Paola le prohibió acercarse a menos de 10 metros de Sofía, aunque no existía ningún documento que dijera eso.

Solo existía su amenaza.

“Si quiere ver a la niña, coopere”, le escribió una vez.

Elena borró el mensaje después de leerlo, no por miedo a que alguien lo viera, sino porque le dolía verlo ella.

La tarde en que todo estalló, el cielo estaba nublado.

Elena había preparado café porque el silencio de la casa se le hacía demasiado grande.

A las 5:17, el reloj de pared marcó la hora mientras la puerta principal se abrió de golpe.

Mateo entró sin tocar.

Todavía tenía una llave vieja.

Paola caminaba detrás de él con Sofía en brazos, envuelta en una cobija rosa tejida por la propia Elena antes de que la niña naciera.

La bebé abrió los ojos al verla y estiró sus manitas.

Elena dio un paso hacia ella por puro instinto.

Paola retrocedió.

Ese gesto fue más claro que cualquier insulto.

—Mamá, tenemos que arreglar este problema hoy mismo —dijo Mateo.

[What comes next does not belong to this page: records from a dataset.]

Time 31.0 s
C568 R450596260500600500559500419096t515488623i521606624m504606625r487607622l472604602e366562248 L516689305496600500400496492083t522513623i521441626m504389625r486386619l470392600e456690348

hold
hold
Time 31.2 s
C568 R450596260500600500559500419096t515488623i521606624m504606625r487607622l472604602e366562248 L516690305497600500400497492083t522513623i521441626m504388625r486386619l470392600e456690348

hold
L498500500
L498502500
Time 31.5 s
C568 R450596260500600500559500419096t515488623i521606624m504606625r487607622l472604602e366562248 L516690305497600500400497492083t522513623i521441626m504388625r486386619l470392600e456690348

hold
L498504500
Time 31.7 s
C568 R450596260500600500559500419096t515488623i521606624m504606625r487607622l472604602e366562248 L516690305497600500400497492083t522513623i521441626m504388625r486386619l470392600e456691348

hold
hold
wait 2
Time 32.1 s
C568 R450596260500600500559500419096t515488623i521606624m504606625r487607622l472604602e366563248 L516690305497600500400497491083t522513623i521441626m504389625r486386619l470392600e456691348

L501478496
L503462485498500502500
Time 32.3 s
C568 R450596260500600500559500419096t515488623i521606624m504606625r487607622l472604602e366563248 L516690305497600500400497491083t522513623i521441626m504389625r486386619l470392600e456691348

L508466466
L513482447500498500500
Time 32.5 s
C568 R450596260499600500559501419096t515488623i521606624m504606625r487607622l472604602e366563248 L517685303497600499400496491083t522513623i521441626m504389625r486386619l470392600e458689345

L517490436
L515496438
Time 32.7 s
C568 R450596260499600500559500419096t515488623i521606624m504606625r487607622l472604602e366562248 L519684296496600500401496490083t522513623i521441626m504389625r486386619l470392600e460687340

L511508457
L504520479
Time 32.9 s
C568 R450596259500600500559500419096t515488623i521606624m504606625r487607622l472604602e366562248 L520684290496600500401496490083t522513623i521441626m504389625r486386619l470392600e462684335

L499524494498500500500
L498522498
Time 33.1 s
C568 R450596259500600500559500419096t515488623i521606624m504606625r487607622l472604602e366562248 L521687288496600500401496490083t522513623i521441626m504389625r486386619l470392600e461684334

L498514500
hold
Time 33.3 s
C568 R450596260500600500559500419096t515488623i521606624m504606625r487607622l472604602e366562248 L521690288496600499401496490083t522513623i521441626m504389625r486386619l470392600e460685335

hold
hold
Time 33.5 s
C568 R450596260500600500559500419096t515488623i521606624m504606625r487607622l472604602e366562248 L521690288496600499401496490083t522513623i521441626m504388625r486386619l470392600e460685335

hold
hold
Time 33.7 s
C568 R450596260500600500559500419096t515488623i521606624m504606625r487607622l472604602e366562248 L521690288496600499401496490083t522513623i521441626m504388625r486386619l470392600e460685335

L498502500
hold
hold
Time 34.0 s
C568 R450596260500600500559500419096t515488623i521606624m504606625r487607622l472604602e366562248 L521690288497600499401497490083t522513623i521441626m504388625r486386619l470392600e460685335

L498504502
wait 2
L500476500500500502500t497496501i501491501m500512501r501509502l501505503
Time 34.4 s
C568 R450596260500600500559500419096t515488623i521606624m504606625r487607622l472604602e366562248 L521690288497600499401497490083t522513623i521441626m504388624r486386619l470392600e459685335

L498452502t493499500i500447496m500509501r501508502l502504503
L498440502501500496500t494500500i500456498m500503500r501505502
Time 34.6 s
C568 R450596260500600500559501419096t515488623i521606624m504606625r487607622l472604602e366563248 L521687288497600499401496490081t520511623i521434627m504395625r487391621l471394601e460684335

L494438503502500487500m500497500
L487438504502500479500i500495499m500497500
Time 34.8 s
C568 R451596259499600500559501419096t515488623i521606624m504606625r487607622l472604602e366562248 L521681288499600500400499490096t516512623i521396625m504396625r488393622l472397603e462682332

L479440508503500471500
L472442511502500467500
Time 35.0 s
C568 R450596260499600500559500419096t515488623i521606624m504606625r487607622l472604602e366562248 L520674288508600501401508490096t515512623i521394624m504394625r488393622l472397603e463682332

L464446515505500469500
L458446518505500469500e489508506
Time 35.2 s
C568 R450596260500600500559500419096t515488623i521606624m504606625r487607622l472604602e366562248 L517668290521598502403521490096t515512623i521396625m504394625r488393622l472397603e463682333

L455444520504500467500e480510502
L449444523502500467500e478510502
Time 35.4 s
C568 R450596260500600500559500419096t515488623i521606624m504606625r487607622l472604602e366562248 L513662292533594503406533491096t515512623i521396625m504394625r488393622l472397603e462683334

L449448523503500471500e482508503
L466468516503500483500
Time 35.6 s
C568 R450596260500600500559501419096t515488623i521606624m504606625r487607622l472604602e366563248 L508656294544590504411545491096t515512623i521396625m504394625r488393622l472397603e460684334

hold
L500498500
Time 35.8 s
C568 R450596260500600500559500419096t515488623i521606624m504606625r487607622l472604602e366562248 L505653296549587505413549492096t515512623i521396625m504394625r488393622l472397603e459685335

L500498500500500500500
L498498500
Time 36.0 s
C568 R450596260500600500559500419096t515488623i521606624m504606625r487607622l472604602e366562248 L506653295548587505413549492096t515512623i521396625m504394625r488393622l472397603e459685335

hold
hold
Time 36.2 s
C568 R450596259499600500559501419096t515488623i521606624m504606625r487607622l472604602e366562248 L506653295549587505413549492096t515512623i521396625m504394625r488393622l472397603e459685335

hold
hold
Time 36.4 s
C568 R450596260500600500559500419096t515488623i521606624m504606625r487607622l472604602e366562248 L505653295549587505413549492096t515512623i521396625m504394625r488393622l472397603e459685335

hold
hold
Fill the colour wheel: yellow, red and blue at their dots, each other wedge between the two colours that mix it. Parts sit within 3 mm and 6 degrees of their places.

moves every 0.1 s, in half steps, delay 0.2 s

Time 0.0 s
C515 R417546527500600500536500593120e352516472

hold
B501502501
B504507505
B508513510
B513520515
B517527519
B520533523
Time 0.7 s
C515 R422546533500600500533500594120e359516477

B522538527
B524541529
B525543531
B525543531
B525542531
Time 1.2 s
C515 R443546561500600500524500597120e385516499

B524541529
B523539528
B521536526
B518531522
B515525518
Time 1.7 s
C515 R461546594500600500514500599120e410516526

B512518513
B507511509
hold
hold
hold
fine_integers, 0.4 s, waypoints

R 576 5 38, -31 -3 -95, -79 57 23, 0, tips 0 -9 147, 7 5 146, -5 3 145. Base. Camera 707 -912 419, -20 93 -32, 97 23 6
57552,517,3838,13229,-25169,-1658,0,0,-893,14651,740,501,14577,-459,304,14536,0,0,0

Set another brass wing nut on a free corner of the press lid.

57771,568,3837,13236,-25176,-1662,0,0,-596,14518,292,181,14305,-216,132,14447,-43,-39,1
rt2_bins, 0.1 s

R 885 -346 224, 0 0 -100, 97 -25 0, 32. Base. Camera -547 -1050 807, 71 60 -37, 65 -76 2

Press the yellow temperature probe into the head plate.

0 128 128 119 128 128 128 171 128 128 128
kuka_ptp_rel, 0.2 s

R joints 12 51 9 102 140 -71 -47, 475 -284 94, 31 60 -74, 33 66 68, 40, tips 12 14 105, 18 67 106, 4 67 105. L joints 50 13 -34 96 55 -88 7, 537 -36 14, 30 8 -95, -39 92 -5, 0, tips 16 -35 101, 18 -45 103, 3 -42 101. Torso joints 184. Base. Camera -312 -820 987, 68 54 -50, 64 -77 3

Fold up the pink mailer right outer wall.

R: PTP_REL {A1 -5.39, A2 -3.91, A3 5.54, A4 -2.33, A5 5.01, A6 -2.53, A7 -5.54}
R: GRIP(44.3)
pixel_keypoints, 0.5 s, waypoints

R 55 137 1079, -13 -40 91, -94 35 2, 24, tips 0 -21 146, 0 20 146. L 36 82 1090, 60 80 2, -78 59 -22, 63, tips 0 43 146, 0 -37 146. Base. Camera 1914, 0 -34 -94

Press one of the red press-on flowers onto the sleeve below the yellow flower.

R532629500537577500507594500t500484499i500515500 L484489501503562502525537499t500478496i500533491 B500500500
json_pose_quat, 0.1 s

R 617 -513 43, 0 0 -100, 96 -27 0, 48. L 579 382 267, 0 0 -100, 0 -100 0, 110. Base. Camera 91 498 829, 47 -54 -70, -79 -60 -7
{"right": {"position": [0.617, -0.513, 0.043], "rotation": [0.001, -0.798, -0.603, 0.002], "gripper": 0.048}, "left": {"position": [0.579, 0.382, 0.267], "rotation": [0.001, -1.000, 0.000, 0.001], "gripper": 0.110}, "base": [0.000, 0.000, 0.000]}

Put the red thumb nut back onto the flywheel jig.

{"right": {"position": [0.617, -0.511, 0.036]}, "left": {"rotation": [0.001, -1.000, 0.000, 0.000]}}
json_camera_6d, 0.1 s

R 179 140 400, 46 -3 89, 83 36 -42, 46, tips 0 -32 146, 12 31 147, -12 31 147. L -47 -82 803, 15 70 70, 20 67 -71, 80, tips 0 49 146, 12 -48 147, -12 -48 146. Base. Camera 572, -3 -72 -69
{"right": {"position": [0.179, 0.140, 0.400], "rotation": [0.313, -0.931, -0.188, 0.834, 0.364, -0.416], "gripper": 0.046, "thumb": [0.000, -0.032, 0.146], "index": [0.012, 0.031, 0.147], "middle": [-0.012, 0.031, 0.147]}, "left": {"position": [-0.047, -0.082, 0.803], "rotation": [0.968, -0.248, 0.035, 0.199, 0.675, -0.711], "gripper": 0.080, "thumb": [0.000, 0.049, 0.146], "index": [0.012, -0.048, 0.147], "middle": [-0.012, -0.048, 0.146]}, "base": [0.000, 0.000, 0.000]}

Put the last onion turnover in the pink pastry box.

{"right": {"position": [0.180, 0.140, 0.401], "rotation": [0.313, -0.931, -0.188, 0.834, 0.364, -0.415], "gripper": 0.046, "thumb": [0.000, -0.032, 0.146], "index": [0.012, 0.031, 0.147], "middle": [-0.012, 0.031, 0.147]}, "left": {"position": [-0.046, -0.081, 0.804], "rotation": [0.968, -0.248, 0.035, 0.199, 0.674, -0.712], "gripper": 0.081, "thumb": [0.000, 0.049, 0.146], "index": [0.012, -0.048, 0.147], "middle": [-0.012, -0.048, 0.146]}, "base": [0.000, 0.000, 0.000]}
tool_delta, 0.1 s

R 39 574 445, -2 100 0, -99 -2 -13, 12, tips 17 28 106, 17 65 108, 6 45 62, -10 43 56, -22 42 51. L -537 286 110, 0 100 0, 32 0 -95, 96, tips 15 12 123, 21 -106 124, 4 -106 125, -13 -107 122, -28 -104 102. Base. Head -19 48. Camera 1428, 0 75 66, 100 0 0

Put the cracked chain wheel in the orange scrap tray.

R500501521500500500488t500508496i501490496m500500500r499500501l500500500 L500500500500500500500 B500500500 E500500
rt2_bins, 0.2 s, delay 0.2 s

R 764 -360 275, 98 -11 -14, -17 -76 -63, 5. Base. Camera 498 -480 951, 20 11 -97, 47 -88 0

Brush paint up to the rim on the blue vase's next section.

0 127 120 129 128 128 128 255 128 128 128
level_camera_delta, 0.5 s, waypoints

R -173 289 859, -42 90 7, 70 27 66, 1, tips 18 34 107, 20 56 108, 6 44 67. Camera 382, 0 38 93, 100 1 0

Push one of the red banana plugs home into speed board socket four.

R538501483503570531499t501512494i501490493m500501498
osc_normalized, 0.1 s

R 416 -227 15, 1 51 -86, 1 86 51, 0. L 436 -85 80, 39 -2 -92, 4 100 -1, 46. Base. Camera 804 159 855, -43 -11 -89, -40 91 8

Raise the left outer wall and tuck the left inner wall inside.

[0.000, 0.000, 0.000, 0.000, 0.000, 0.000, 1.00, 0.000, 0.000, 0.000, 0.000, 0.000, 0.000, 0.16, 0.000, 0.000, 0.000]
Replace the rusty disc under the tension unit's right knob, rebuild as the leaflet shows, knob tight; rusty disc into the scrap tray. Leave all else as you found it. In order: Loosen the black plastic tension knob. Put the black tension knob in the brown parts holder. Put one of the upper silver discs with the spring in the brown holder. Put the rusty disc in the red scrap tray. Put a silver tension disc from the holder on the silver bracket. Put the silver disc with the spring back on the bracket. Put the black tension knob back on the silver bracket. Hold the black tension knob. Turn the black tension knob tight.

Elena miró su cara y sintió que algo no estaba bien.

No era solo enojo.

Era desesperación.

Era cansancio mal usado.

Era la mirada de alguien que no venía a pedir perdón, sino a exigir que la víctima facilitara el robo.

—Ya no hay nada que arreglar de esta manera, hijo —respondió Elena—. Abusaste de mi confianza y la perdiste.

Paola soltó una risa seca.

—Ay, doña Elena, por favor no se haga la víctima ahora. Usted sabe perfectamente que todo esto lo hacemos por el futuro de Sofía.

Sacó 3 hojas de la pañalera y las arrojó sobre la mesa.